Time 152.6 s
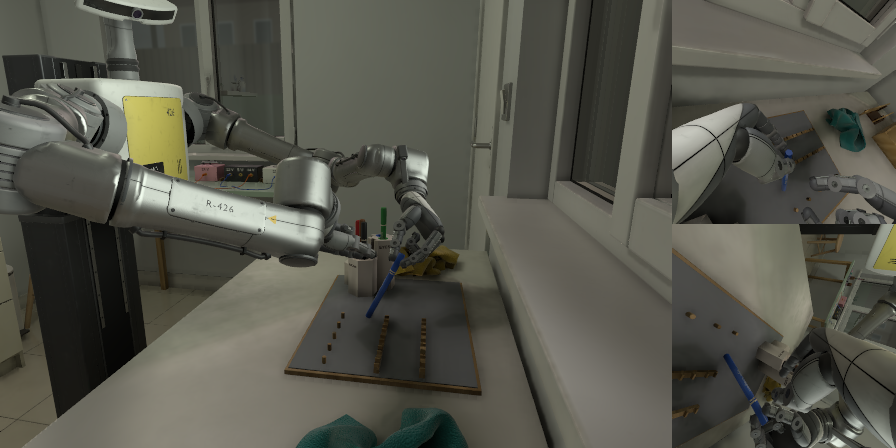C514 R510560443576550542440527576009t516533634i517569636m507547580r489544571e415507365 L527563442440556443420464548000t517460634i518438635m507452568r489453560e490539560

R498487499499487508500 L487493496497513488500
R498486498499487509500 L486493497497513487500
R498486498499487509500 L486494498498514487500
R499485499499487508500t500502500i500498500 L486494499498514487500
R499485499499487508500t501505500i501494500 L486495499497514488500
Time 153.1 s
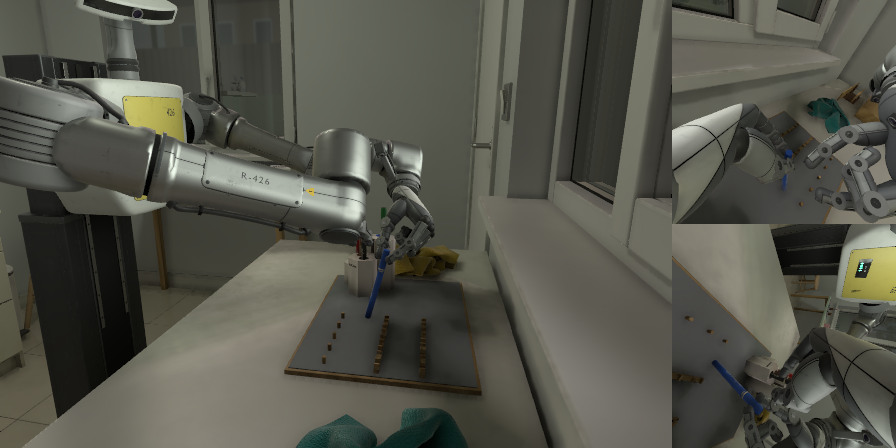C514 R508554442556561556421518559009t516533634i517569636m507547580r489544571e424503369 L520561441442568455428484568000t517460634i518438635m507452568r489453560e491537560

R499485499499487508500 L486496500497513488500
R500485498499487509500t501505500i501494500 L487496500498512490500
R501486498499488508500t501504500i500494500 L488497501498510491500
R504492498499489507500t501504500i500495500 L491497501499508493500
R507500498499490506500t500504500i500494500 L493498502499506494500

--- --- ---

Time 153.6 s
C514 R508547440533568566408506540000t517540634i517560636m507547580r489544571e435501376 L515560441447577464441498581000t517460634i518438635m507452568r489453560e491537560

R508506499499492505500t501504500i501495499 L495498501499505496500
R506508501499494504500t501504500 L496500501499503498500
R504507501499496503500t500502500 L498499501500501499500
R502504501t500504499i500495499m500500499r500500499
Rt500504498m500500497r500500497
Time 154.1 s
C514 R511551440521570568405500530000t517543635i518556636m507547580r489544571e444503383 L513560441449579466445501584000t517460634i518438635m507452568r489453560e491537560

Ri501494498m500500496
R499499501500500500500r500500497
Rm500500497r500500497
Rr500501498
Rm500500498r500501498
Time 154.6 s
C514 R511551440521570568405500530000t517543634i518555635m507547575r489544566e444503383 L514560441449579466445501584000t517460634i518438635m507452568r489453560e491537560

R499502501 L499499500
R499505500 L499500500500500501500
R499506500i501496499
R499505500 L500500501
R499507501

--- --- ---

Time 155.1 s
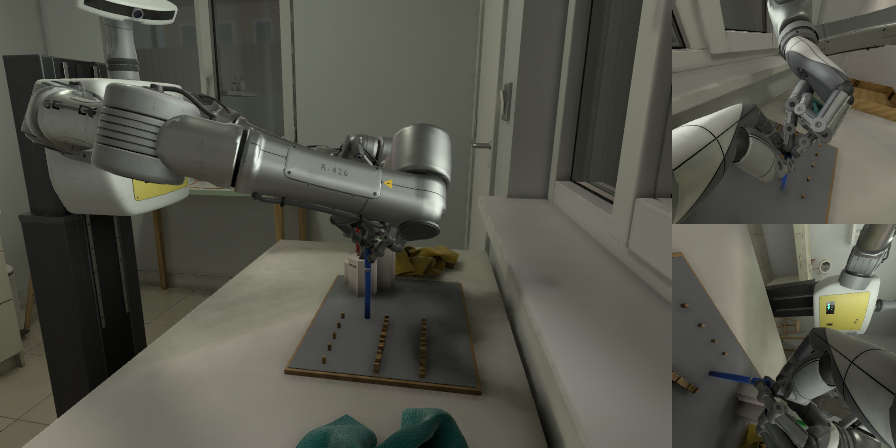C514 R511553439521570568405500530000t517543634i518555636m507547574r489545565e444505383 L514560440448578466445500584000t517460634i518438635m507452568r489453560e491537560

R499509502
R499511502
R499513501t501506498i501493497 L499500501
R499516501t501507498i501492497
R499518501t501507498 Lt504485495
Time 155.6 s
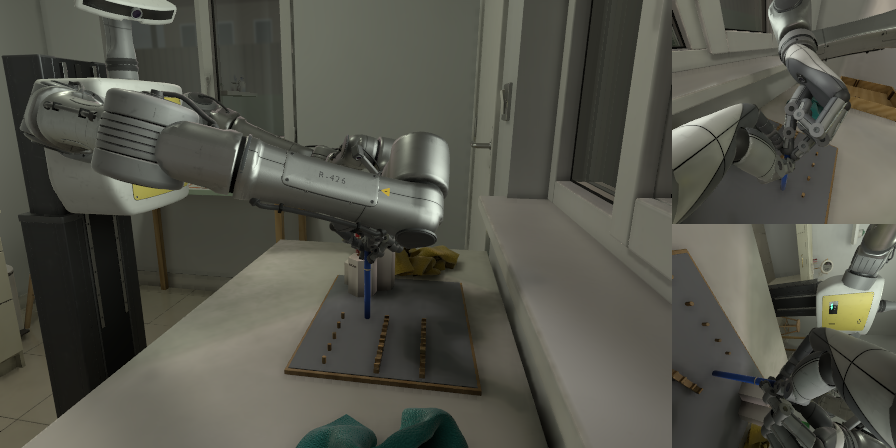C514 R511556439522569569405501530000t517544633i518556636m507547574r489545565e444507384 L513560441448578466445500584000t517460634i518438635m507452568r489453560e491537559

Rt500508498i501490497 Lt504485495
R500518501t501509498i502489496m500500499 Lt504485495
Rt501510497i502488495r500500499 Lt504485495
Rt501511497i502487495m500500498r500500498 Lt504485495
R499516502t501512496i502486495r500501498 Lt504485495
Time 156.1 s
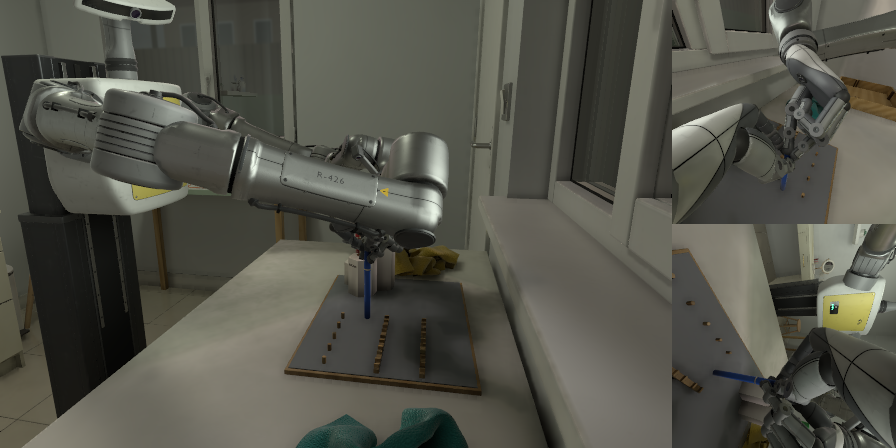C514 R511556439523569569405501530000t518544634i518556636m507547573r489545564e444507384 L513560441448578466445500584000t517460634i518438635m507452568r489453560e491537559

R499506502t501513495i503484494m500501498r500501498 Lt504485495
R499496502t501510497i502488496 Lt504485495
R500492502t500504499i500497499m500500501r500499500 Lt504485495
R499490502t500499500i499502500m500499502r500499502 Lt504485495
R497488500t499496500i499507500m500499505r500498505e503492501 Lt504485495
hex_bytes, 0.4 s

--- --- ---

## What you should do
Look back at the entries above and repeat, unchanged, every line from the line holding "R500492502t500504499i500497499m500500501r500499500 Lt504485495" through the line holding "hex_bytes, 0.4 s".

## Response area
R500492502t500504499i500497499m500500501r500499500 Lt504485495
R499490502t500499500i499502500m500499502r500499502 Lt504485495
R497488500t499496500i499507500m500499505r500498505e503492501 Lt504485495
hex_bytes, 0.4 s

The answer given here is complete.